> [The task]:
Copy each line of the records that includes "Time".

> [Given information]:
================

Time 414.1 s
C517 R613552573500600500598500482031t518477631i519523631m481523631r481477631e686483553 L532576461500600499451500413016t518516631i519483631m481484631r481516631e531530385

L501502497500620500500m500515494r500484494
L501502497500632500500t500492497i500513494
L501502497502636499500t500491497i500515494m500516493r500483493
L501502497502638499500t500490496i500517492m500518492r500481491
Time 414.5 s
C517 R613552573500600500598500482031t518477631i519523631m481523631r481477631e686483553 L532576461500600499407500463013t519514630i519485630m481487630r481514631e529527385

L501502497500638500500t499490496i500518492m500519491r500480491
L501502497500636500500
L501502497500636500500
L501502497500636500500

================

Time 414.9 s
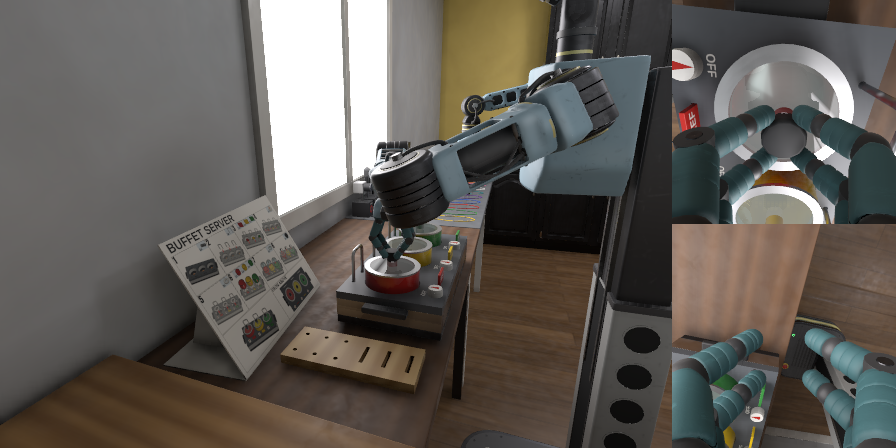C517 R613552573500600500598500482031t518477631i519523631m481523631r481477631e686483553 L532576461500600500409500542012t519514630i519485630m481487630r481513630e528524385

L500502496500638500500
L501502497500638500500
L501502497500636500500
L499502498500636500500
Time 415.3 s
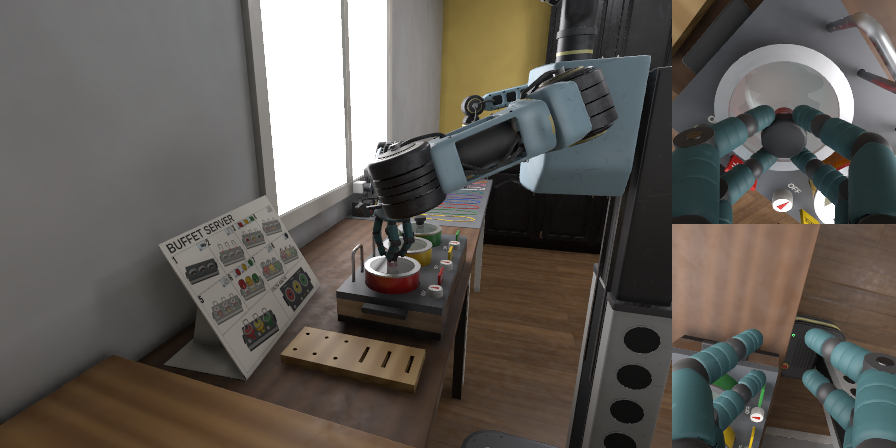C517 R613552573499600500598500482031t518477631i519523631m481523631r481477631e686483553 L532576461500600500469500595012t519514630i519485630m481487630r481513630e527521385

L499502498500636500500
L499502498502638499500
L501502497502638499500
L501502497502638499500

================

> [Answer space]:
Time 414.1 s
Time 414.5 s
Time 414.9 s
Time 415.3 s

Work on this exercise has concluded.